The TFC exposes audiences to choral music at the highest level, including some that is very hard to produce without the resources of a major orchestra. Through performances with the orchestra, the chorus reaches musically literate audiences that might not otherwise attend a choral concert—a positive experience that encourages those listeners to seek out more choral music. In addition, BSO commissions for the TFC (including, recently, William Bolcom's Eighth Symphony and James McMillan's St. John Passion) have broadened the choral-orchestral repertory. The growing success of the chorus has enabled the BSO to increasingly include the TFC in the programming, marketing, and identity of the orchestra—perhaps uniquely so among major symphonies.

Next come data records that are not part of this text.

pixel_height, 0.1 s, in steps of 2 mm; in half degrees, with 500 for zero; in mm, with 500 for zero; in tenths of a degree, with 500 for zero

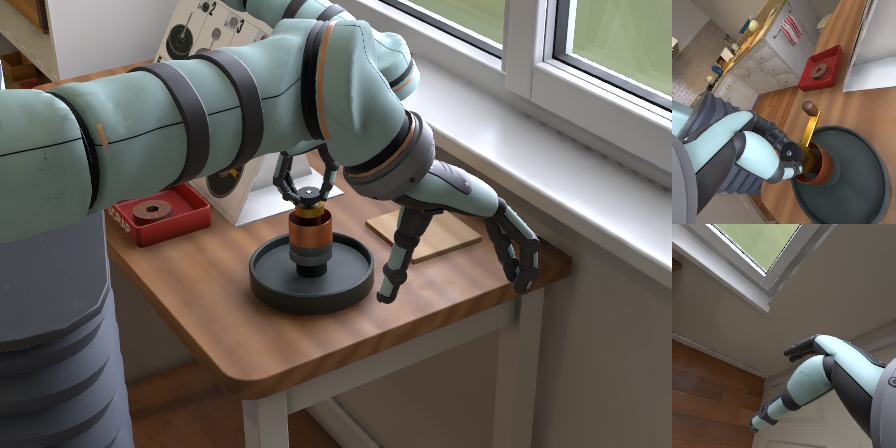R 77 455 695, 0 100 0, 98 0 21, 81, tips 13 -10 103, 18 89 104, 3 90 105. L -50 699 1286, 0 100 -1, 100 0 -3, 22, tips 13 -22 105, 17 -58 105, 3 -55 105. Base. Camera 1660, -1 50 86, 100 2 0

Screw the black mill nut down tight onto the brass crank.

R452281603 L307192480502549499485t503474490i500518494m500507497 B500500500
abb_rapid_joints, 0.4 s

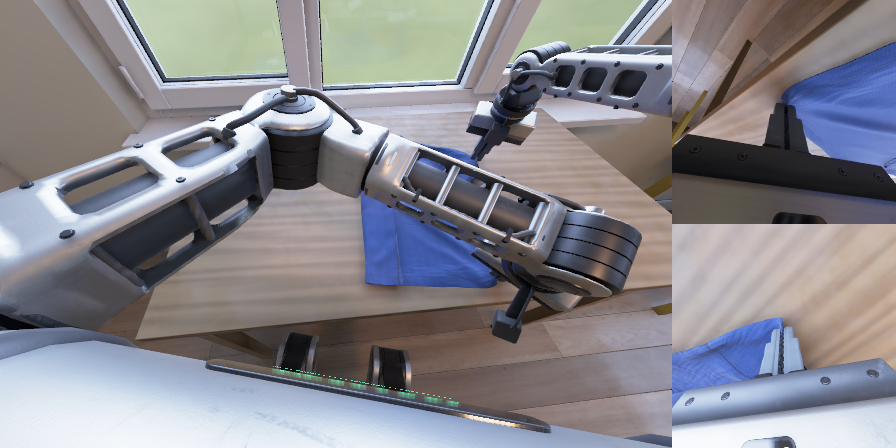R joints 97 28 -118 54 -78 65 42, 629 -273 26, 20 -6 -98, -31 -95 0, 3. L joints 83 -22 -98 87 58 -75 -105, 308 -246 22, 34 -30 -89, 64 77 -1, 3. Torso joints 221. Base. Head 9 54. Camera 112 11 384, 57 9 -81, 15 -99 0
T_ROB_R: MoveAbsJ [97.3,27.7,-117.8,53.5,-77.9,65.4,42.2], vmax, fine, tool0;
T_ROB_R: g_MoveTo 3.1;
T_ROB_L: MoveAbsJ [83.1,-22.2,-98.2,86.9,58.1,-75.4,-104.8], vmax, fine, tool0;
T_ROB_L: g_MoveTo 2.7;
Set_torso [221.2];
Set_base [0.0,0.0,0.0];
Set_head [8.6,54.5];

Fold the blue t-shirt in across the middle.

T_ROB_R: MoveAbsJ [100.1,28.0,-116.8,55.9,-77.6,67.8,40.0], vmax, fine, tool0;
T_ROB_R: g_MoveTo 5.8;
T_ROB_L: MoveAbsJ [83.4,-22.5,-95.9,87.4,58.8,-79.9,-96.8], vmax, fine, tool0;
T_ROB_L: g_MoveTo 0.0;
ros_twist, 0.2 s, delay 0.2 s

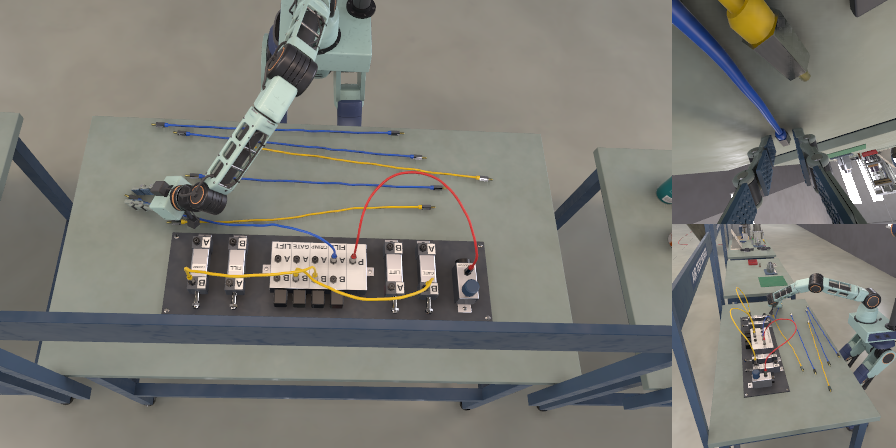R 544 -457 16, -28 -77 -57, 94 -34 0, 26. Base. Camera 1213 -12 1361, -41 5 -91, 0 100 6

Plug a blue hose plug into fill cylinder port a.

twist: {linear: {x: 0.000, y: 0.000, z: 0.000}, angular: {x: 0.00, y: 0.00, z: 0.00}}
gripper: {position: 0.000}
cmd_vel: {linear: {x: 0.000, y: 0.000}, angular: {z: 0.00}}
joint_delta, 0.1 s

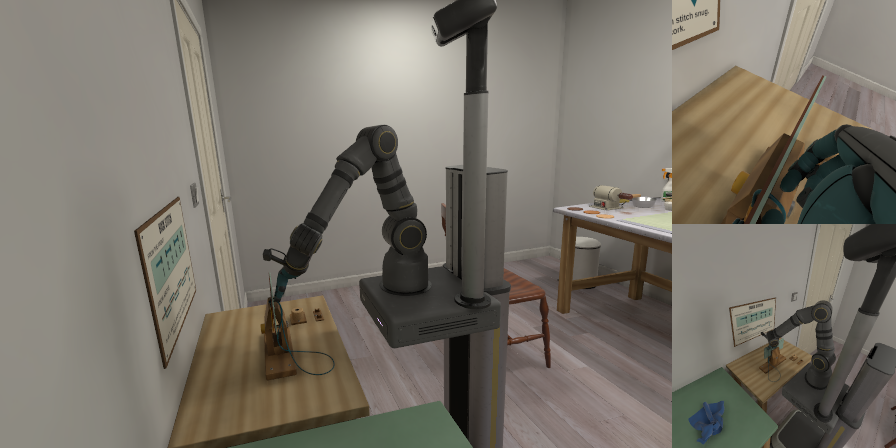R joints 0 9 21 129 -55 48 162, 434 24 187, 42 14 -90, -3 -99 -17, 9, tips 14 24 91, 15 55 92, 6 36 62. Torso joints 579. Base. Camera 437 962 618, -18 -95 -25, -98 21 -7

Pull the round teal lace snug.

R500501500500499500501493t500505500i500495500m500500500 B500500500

Those accomplishments reflect both John's skill in training the chorus and his ability to recruit many of the best singers in the area—no mean feat in Boston's highly competitive choral environment, particularly for an ensemble with no paid singers. With about 250 members, the TFC includes many singers, teachers, choral directors and members of other singing groups from throughout New England. Those members bring the inspiration and the knowledge they gain from the TFC to their own choirs and students, thus enriching the greater choral community.
John Oliver obtained his first church-choir directing position at age eleven and went on to lead numerous ensembles of all ages and backgrounds, including the Framingham Choral Society and, from 1977–1996, his own John Oliver Chorale, which performed and recorded a wide-ranging repertoire that included many neglected masterworks and notable compositions by living composers.
A distinguished educator as well as a conductor, John Oliver served on the faculty of the Tanglewood Music Center for 20 years and on the faculty of MIT for 32 years. Through his teaching and personal inspiration he has had a major impact on musical life in New England and beyond. He has enriched the lives not just of the countless students, fellows and singers whom he has directed but of all the musical community.